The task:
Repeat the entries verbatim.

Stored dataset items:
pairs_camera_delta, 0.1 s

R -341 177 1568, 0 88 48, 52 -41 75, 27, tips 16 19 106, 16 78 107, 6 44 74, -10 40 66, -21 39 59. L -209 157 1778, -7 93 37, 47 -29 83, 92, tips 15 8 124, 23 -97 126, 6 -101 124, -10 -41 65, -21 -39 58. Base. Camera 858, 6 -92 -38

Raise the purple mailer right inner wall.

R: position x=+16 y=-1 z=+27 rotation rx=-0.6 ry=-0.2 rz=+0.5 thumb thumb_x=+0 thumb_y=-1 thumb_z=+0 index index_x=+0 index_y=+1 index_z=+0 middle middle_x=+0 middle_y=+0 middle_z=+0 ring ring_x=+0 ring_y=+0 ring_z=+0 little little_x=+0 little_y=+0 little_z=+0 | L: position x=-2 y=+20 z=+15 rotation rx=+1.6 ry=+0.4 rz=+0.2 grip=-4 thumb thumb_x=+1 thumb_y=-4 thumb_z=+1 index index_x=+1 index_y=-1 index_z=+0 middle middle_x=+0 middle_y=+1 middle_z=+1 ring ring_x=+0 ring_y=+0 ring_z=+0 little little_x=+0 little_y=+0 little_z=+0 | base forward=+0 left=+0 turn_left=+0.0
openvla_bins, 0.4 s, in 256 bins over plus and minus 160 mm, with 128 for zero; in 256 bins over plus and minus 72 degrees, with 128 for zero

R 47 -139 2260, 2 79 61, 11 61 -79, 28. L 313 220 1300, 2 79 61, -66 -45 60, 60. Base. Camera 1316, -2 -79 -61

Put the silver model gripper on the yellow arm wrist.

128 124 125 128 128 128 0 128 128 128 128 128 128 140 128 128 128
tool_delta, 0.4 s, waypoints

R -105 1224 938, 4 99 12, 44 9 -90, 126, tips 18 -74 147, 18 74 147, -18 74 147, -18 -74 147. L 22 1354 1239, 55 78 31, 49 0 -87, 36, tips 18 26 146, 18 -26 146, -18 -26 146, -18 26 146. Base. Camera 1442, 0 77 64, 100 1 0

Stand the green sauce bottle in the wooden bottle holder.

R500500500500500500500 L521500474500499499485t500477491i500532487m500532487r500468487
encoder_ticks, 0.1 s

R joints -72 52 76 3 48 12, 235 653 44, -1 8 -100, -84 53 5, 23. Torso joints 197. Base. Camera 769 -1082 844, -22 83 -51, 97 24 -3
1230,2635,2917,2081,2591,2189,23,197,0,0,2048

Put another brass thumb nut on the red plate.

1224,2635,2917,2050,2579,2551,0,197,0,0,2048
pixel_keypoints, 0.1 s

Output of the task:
pairs_camera_delta, 0.1 s

R -341 177 1568, 0 88 48, 52 -41 75, 27, tips 16 19 106, 16 78 107, 6 44 74, -10 40 66, -21 39 59. L -209 157 1778, -7 93 37, 47 -29 83, 92, tips 15 8 124, 23 -97 126, 6 -101 124, -10 -41 65, -21 -39 58. Base. Camera 858, 6 -92 -38

Raise the purple mailer right inner wall.

R: position x=+16 y=-1 z=+27 rotation rx=-0.6 ry=-0.2 rz=+0.5 thumb thumb_x=+0 thumb_y=-1 thumb_z=+0 index index_x=+0 index_y=+1 index_z=+0 middle middle_x=+0 middle_y=+0 middle_z=+0 ring ring_x=+0 ring_y=+0 ring_z=+0 little little_x=+0 little_y=+0 little_z=+0 | L: position x=-2 y=+20 z=+15 rotation rx=+1.6 ry=+0.4 rz=+0.2 grip=-4 thumb thumb_x=+1 thumb_y=-4 thumb_z=+1 index index_x=+1 index_y=-1 index_z=+0 middle middle_x=+0 middle_y=+1 middle_z=+1 ring ring_x=+0 ring_y=+0 ring_z=+0 little little_x=+0 little_y=+0 little_z=+0 | base forward=+0 left=+0 turn_left=+0.0
openvla_bins, 0.4 s, in 256 bins over plus and minus 160 mm, with 128 for zero; in 256 bins over plus and minus 72 degrees, with 128 for zero

R 47 -139 2260, 2 79 61, 11 61 -79, 28. L 313 220 1300, 2 79 61, -66 -45 60, 60. Base. Camera 1316, -2 -79 -61

Put the silver model gripper on the yellow arm wrist.

128 124 125 128 128 128 0 128 128 128 128 128 128 140 128 128 128
tool_delta, 0.4 s, waypoints

R -105 1224 938, 4 99 12, 44 9 -90, 126, tips 18 -74 147, 18 74 147, -18 74 147, -18 -74 147. L 22 1354 1239, 55 78 31, 49 0 -87, 36, tips 18 26 146, 18 -26 146, -18 -26 146, -18 26 146. Base. Camera 1442, 0 77 64, 100 1 0

Stand the green sauce bottle in the wooden bottle holder.

R500500500500500500500 L521500474500499499485t500477491i500532487m500532487r500468487
encoder_ticks, 0.1 s

R joints -72 52 76 3 48 12, 235 653 44, -1 8 -100, -84 53 5, 23. Torso joints 197. Base. Camera 769 -1082 844, -22 83 -51, 97 24 -3
1230,2635,2917,2081,2591,2189,23,197,0,0,2048

Put another brass thumb nut on the red plate.

1224,2635,2917,2050,2579,2551,0,197,0,0,2048
pixel_keypoints, 0.1 s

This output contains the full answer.